COVID-19 Screening: A Set of Protocols to Validate Deep Learning Algorithms for Chest X-Ray (CXR) Imaging

By Sharmila Majumdar, PhD
 raw chest X-ray to ROI Hide-and-Seek for validating deep learning inference
From raw chest X-ray to ROI Hide-and-Seek for validating deep learning inference. (Photo from research) 

As the number of COVID-19 infections soared in spring 2020, chest X-ray (CXR) imaging became more relevant in the early diagnosis and treatment planning for patients with suspected or confirmed COVID-19 infection.
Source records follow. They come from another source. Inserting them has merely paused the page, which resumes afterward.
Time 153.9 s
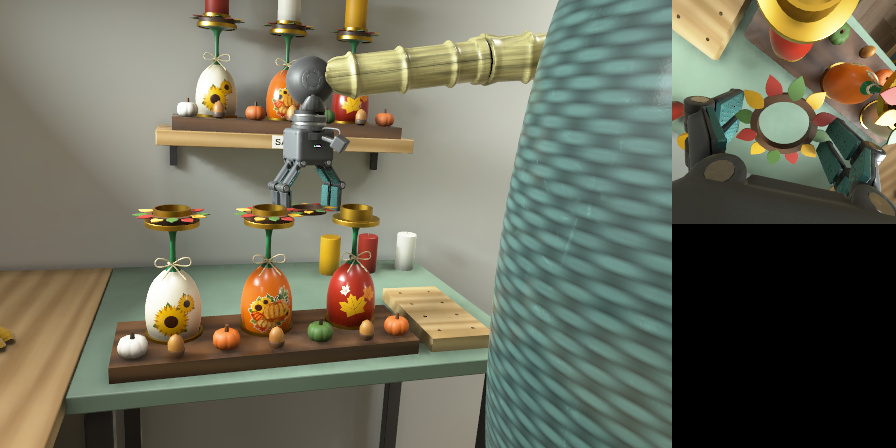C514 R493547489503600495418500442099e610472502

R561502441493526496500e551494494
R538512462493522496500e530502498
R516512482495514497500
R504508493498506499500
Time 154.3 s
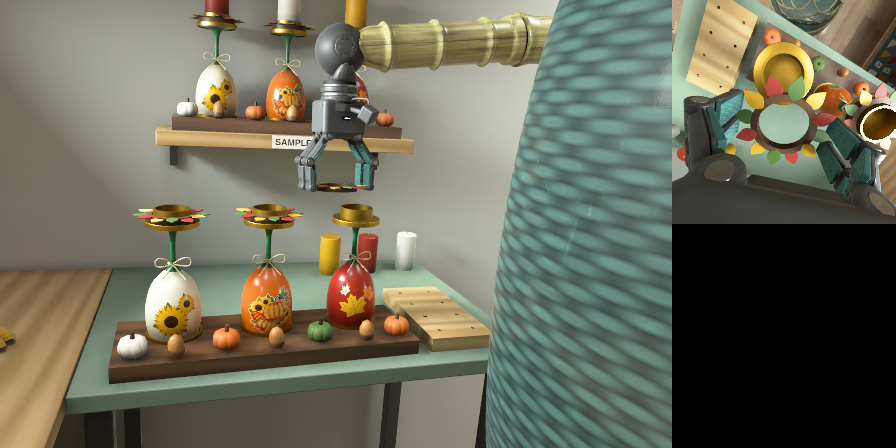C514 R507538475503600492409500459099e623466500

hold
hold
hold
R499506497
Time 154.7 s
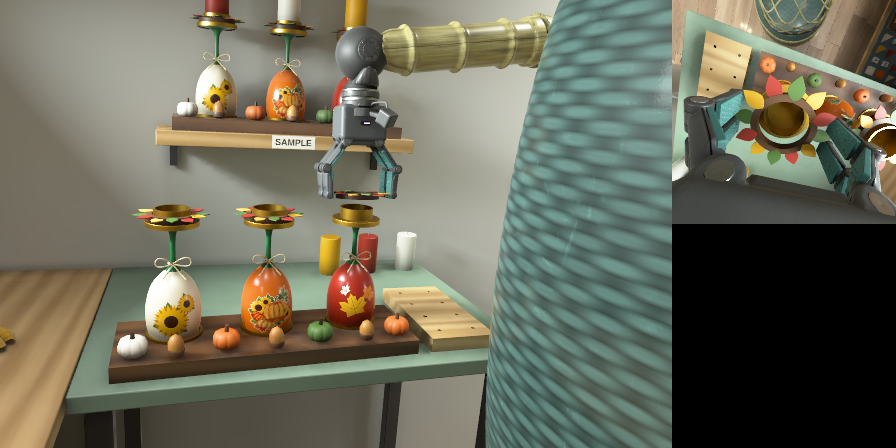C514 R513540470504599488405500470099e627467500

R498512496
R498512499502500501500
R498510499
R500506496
In a few weeks, proposed new methods for lung screening using deep learning rapidly appeared.

A recently published paper from the Lawrence Berkeley National Laboratory, UCSF Center for Intelligent Imaging (ci2), the Bakar Computational Health Sciences Institute (BCHSI), UC Berkeley Institute for Data Science and the Thomas Jefferson University Hospital Department of Radiology proposes a set of protocols to validate deep learning algorithms, highlights potential gaps in using neural networks for analyzing these x-rays, including a region of interest Hide-and-Seek protocol, which emphasizes or hides key regions of interest from CXR data.

"Our protocol allows assessing the classification performance for anomaly detection and its correlation to radiological signatures, an important issue overlooked in several deep learning approaches proposed so far," say the authors. "By running a set of systematic tests over CXR representations using public image datasets, we demonstrate the weaknesses of current techniques and offer perspectives on the advantages and limitations of automated radiography analysis when using heterogeneous data sources."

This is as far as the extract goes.